## Comparison of binomial coefficients

Compare and sort the following binomial coefficients:

$$\binom{80}{20}, \binom{90}{10}, \binom{90}{70}, \binom{90}{30}, \binom{80}{70}, \binom{80}{60}.$$

• #### Solution

From the 80th line of Pascal’s triangle we have: $$\binom{80}{10}=\binom{80}{70}<\binom{80}{20}=\binom{80}{60}$$

and analogously from the 90th line: $$\binom{90}{10}<\binom{90}{20}=\binom{90}{70}<\binom{90}{30}$$

Also $$\binom{80}{10}$$ is slanted above $$\binom{90}{10}$$, thus $$\binom{80}{10}<\binom{90}{10}$$ and similarly $$\binom{80}{20}<\binom{90}{20}$$ – can also be proved by factoring out the binomial coefficients.
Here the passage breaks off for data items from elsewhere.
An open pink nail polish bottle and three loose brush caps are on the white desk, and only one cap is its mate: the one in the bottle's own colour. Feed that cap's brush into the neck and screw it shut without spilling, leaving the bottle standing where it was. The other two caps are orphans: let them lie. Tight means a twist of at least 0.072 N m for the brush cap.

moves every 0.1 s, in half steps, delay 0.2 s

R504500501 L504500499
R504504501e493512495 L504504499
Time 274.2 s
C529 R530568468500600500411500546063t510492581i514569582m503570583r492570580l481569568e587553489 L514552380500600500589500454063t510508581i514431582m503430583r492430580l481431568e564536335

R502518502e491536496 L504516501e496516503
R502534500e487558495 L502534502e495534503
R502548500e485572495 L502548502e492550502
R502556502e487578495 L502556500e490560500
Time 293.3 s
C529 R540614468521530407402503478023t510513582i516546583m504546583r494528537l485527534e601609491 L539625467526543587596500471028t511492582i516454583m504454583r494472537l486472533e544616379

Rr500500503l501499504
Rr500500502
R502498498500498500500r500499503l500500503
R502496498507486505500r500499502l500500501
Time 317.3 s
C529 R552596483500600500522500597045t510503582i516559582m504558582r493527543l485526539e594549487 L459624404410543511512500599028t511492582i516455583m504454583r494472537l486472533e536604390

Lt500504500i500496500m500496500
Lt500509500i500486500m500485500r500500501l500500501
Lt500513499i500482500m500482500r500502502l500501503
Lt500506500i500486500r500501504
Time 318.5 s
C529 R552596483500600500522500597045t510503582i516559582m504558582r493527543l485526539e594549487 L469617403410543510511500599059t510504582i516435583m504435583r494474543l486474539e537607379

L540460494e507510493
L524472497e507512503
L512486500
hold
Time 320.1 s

It remains to compare $$\binom{80}{20}$$ and $$\binom{90}{10}$$. We first decompose $$\binom{80}{20}=\frac{80{\cdot}79\cdots61}{20{\cdot}19\cdots11{\cdot} 10!}$$ and $$\binom{90}{10}=\frac{90{\cdot}79\cdots81}{10!}$$. Since for every $$i=1,…,10$$ it holds that $$\frac{(70+i)(60+i)}{10+i}>80+i$$, we get that $$\binom{80}{20}>\binom{90}{10}$$.

The desired ordering is: $${80 \choose 70} < {90 \choose 10} < {80 \choose 20} = {80 \choose 60} < {90 \choose 70} < {90 \choose 30}$$.